- Developer: Smilebit
- Publishers: JP: Sega; NA: Activision Value; EU: Empire Interactive;
- Platforms: Microsoft Windows, Dreamcast
- Release: DreamcastJP: February 8 2001; WindowsJP/EU: 2001; US: February 6 2002;
- Genre: Real-time strategy

= Hundred Swords =

2001 video game

Hundred Swords is a real-time strategy video game developed by Smilebit and published
by Sega for the Dreamcast exclusively in Japan. It was later ported to the PC and released globally by Sega in Japan, Activision Value in North America and Empire Interactive in Europe. The PC release was compatible with Windows 95, 98, and Me.

==Gameplay==
The game was described by IGN as an "overtly western-style real-time strategy game". Both the Dreamcast and Windows releases supported up to four player online play, and offline play in two modes: Adventure Mode and Mission Mode.

==Development==
The title was Smilebit's next game following the critical success of Jet Set Radio. Yoshio Sugiura, a freelance illustrator with a "unique western influence" was commissioned to design the game's characters and creatures.

==Reception==
On release, Famitsu magazine scored the Dreamcast version of the game a review score of 31 out of 40.

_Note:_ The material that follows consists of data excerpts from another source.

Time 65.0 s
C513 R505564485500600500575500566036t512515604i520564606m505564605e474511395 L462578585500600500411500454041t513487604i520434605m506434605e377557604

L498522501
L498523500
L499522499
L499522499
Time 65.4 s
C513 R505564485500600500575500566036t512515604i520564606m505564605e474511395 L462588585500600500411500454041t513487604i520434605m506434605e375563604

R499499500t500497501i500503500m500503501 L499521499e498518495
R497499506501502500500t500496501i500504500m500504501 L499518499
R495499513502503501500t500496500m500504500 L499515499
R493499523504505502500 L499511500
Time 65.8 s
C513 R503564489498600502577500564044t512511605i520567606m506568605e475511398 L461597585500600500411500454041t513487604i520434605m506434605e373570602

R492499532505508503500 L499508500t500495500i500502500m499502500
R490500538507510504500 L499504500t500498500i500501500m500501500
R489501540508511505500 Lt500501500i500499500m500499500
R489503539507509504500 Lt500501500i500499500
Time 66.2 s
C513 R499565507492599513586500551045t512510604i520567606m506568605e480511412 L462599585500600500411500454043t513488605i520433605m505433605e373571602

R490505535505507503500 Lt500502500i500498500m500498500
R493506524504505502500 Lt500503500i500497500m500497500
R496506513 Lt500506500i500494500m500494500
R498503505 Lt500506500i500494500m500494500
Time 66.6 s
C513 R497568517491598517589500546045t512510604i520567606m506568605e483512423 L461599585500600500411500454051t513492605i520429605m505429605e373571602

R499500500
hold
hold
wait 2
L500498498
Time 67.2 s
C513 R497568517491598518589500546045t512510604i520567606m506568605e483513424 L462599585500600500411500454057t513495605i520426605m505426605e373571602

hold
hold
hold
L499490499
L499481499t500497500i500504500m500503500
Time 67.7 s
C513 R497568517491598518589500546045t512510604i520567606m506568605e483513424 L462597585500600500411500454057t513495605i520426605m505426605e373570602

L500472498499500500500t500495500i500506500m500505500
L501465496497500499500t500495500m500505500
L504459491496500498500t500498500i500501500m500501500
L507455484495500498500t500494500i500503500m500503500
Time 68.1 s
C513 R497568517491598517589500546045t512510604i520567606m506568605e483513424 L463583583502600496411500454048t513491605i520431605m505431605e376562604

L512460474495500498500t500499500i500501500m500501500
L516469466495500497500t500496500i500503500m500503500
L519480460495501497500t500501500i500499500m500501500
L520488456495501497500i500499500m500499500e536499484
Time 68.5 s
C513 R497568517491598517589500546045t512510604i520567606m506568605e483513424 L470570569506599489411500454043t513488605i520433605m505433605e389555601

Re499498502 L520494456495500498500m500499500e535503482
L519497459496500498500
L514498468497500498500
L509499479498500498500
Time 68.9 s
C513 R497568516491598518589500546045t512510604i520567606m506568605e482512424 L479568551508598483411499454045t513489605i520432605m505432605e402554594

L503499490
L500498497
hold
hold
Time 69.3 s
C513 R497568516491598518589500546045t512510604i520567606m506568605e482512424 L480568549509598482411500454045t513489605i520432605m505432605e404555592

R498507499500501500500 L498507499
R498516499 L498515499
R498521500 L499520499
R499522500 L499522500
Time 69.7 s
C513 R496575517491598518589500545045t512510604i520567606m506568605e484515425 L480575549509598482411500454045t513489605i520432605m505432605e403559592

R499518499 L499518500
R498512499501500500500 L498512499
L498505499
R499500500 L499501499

Reviewing the PC release, Greg Kasavin of GameSpot scored the title 7.1 out of 10, writing that "its mechanics are simplistic, its controls can be cumbersome, and the pathfinding for the game's units is dreadful", but praising its story as an "epic tale that creates a really great context for the gameplay" arguing that it "effectively draws you into its fantasy world during the cutscenes between battles".